Our house was built in 93, and has American Standard AC and furnace, 93 models. This summer has been a test of my patience with this AC, and I am ready to be done with the issues it has had.

We keep the thermostat at 76, and everyday it was getting up to 81-82 in the house, and would be in the wee hours of the morning before it would come back down to 76. It was also leaking water out the backside (side opposite of drain). I called in one of the big companies to check things out. He came out, looked at the unit downstairs, felt the lines, and said he thought my problem was a dirty condenser. His explaination was onpoint as to how dirty coils will reduce the unit's ability to remove the heat, so I bought what he was selling. So he cleaned it, and tons of dirt came foaming out. Charged me nearly $400 for just that, and left. I admit, I was naive, but trusted his 20+ years in the business (of ripping people off)

The next day, absolutely no change, up to 81 again, and I was furious. I fought long and hard with this company, and finally got my money back.

In the meantime, I had another crew come out off a friend's good word. He actually hooked it up to guages, determined it was low on freon, added 3/4 of a pound, and opened up the evaporator box and cleaned out the drain pan, leveled the whole unit, and only charged me a fraction of what the other guy did. The house still got up to 78, but much improvement. Everything was better.......for a bit.

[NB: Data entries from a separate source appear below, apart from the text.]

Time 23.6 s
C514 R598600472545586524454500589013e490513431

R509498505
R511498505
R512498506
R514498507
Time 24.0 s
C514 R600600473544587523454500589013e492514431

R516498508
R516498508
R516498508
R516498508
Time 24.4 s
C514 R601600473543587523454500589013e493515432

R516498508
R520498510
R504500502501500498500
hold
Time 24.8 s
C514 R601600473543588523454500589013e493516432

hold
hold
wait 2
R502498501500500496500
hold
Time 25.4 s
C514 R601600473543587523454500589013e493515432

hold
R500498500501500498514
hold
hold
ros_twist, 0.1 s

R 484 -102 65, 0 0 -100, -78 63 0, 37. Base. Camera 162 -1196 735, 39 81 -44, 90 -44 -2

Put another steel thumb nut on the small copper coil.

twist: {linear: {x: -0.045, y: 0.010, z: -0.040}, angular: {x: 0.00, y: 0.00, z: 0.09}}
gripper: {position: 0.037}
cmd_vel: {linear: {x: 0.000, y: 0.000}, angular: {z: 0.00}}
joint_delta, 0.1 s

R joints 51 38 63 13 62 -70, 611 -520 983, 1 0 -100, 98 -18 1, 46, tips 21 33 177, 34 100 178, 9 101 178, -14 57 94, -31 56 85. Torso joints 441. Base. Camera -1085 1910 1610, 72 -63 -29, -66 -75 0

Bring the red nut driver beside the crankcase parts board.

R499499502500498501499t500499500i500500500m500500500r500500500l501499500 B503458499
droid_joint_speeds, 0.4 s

It continues to leak water out the backside opposite of the drain, all over the floor, and on three different occasions it has been leaking water down into the furnace chamber, all over the electronics, the filter, etc. I know something is wrong. This same guy has come back out 3 more times at no cost, and keeps cleaning out more algae from the drain pan. It seems that it has never been proffesionally maintained. Each time, it will work perfect for a few days, then it starts with a small trickle, and eventually leads up to leaking water in the furnace again. Also, it seems to "hold" water until the units turns off, then it dumps it all at one time. All the while, there is water draining out the drain pipe and into the floor drain.

On a seperate issue, somewhere along the lines before we bought the house, the filter retainer brackets, or wire, or whatever, were removed. I never even knew they were supposed to be there. But the blower will suck the filter up against the wheel when it comes on. So, I straightened out a metal coat hanger, looped it around both the hooks, and have been using that as a retainer, as finding replacements has been unsuccessful.

I was thinking that it might be starving itself of air with the filter being sucked against the blower, and maybe not properly draining because its trying to suck air in through the drain pipe. There was a trap at first, he took it off, but it's done this with the trap both on and off, so I don't know if it's really effective.

Tonight, the thermostat kicked off, and so did the condenser, but the blower did not. I went downstairs, and once again, all kinds of water inside the bottom of the furnace, inducer motor running and all. Even when I turned everything off at the thermostat, the fan kept going. The same guy is coming back out tomorrow.

I'm at the end of my rope on this one. I hope it's a simple fix, but I'm worried that I may be doing damage to the furnace parts and may have bigger issues come this winter. My questions for anyone still reading this are:

1.Is there any danger in using the coat hanger to retain the filter? It is tight, and does not move or shift when the blower motor kicks on.

2. I think it's more than simply algae build up in the drain pan. I'm thinking the bottom of the evaporator coil might be caked with dirt? Maybe its freezing up? Any ideas of your own?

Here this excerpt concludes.